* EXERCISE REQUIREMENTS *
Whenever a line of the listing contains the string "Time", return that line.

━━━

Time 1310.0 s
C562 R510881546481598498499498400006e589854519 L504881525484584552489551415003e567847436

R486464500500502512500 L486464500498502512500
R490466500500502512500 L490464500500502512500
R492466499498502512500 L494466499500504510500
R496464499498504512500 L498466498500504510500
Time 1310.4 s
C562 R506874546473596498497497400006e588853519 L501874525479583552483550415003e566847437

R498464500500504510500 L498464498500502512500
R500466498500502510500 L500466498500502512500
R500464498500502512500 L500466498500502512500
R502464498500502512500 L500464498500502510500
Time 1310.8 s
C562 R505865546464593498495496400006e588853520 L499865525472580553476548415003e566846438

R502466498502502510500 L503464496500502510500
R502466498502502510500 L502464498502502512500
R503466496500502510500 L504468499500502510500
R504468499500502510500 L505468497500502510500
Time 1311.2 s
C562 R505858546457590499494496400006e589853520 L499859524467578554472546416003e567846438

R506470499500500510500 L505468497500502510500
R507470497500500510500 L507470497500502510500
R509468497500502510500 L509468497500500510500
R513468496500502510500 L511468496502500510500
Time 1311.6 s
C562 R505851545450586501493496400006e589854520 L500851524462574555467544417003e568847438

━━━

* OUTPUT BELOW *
Time 1310.0 s
Time 1310.4 s
Time 1310.8 s
Time 1311.2 s
Time 1311.6 s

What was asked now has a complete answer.